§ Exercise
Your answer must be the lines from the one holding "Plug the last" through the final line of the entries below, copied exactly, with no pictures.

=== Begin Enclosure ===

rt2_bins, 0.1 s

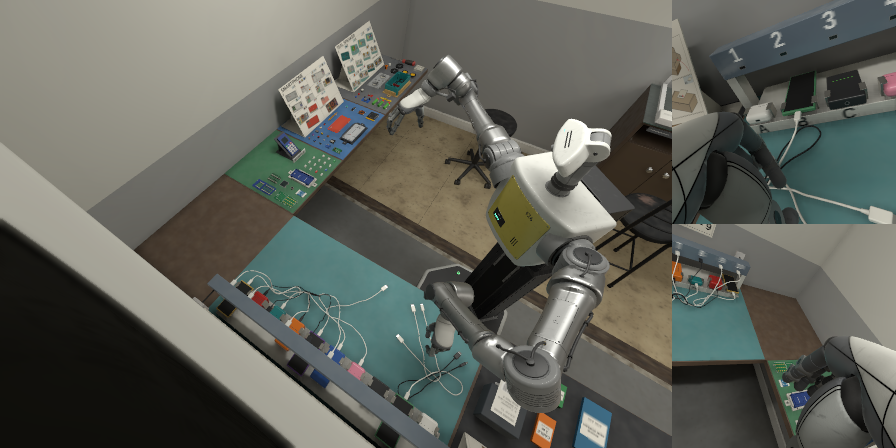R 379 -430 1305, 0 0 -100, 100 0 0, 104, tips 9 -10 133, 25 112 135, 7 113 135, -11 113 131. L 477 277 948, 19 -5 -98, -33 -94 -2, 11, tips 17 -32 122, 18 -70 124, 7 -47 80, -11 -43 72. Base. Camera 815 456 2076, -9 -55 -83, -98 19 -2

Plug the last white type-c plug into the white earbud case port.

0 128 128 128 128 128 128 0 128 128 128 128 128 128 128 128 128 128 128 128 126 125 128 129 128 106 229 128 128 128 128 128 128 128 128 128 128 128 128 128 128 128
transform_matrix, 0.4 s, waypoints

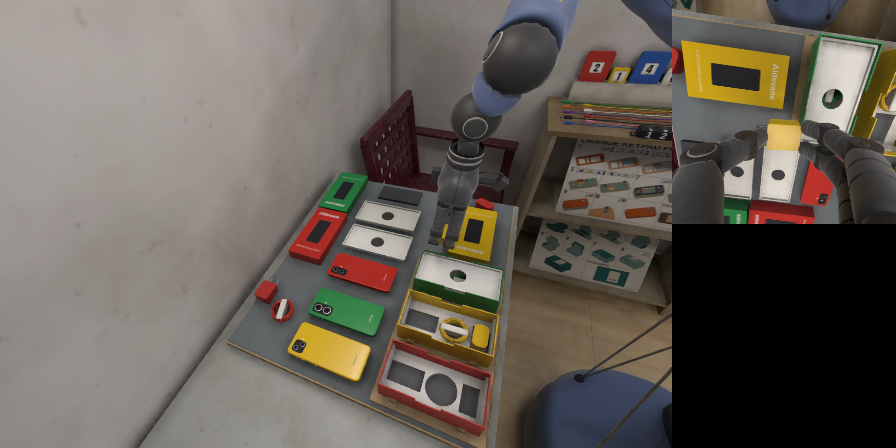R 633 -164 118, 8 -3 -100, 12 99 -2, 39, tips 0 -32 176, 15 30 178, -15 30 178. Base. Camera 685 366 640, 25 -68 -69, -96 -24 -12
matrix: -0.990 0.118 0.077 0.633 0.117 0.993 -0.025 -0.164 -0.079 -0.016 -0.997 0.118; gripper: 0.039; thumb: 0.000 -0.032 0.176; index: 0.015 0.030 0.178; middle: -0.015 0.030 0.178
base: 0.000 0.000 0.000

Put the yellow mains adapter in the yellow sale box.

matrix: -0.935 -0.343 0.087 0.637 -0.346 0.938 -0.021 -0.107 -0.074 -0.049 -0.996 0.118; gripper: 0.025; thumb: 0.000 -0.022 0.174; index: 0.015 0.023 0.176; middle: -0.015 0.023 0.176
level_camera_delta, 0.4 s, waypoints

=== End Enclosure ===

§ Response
Plug the last white type-c plug into the white earbud case port.

0 128 128 128 128 128 128 0 128 128 128 128 128 128 128 128 128 128 128 128 126 125 128 129 128 106 229 128 128 128 128 128 128 128 128 128 128 128 128 128 128 128
transform_matrix, 0.4 s, waypoints

R 633 -164 118, 8 -3 -100, 12 99 -2, 39, tips 0 -32 176, 15 30 178, -15 30 178. Base. Camera 685 366 640, 25 -68 -69, -96 -24 -12
matrix: -0.990 0.118 0.077 0.633 0.117 0.993 -0.025 -0.164 -0.079 -0.016 -0.997 0.118; gripper: 0.039; thumb: 0.000 -0.032 0.176; index: 0.015 0.030 0.178; middle: -0.015 0.030 0.178
base: 0.000 0.000 0.000

Put the yellow mains adapter in the yellow sale box.

matrix: -0.935 -0.343 0.087 0.637 -0.346 0.938 -0.021 -0.107 -0.074 -0.049 -0.996 0.118; gripper: 0.025; thumb: 0.000 -0.022 0.174; index: 0.015 0.023 0.176; middle: -0.015 0.023 0.176
level_camera_delta, 0.4 s, waypoints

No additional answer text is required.